A degolação dos mártires é tema para iluminuras de alguns códices, mas a primeira representação conhecida disponível para os fiéis deve-se mais uma vez ao mosteiro de Lorvão, no começo do século XVI, onde a abadessa D. Catarina d’Eça mandou fazer um relicário de prata dourada em que mandou pintar com realismo a impressionante cena da tragédia.

Da mesma época e um pouco posteriores são dois relicários de Santa Cruz, representado bustos de frades franciscanos, de rosto imberbe e com grande tonsura. É também a época da pintura em tábua com a cena do martírio feita para os conventos de S. Francisco de Évora e de Jesus de Setúbal (agora em museus).

A partir do século XVII e XVIII, multiplicam-se os exemplos do tema, em relevos e escultura de vulto, sobretudo disseminados por conventos franciscanos. Destaca-se o altar na igreja de S. Francisco do Porto, com as figuras de vulto inteiro, tal como no convento de Santo António, de Aveiro, ou em Mafra. A devoção atinge também igrejas rurais e urbanas.
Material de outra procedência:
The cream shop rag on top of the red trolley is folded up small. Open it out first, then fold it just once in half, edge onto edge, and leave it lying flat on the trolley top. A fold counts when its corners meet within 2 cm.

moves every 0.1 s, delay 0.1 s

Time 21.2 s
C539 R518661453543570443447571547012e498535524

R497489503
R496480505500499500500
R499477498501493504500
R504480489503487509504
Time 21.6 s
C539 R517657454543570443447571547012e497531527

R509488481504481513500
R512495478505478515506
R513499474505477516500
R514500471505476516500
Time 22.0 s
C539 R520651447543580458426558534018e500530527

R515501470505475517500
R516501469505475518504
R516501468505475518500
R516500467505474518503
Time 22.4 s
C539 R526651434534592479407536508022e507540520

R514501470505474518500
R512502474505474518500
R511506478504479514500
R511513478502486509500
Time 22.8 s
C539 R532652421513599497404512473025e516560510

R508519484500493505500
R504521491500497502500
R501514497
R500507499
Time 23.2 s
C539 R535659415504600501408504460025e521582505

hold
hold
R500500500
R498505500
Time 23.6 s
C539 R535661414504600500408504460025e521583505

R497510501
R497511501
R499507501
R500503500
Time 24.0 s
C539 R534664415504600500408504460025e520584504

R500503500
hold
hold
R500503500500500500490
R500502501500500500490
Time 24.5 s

Na igreja de Santa Justa, de Coimbra, incluíram no retábulo D. Pedro II um relevo com a cena cruenta do martírio e em Travassô as figuras são de vulto, incluindo a do miramolim, a que se junta um relicário.

É obviamente em Santa Cruz de Coimbra que se conserva o maior número de elementos históricos e iconográficos relativos a este culto, designadamente o livro da confraria dos Santos Mártires de Marrocos, a casula da festividade e a campainha, que anda ligada a procedimentos de caráter etnográfico. Na capela de Santo António representa-se em azulejo a chegada dos franciscanos a Santa Cruz. Notável é também o grupo escultórico com os mártires agrilhoados em atitude fervorosa, já da segunda metade do século XVIII.
Embora os santos Mártires de Marrocos se encontrem representados em diversos países, é em Portugal que conhecem as mais numerosas e originais representações, em quadros, esculturas, peças de ourivesaria e gravuras, constituindo um dos temas típicos da iconografia portuguesa, sem rival no estrangeiro.

Nelson Correia Borges

In: Correio de Coimbra n.º 4769, de 2020.01.09




DE ACORDO COM INFORMAÇÃO DA ASSOCIAÇÃO PRÓ- DEFESA DO MOSTEIRO DE LORVÃO, 
"O Mosteiro de Lorvão guarda ainda algumas relíquias destes santos, obtidas pela rainha Santa Teresa.
As freiras todos os anos celebravam a sua festa (16 de Janeiro) vestindo 5 meninos de Lorvão de franciscanos, para assistiram às cerimónias, e entronizavam as relíquias no altar-mor.
Os santos foram martirizados em Marrocos em 16 de Janeiro de 1220. Antes de partirem foram acolhidos por Santa Sancha. As relíquias foram trazidas pelo infante D. Pedro, irmão das Santas Rainhas.
Passam agora 800 anos do martírio. Vamos celebrar a memória."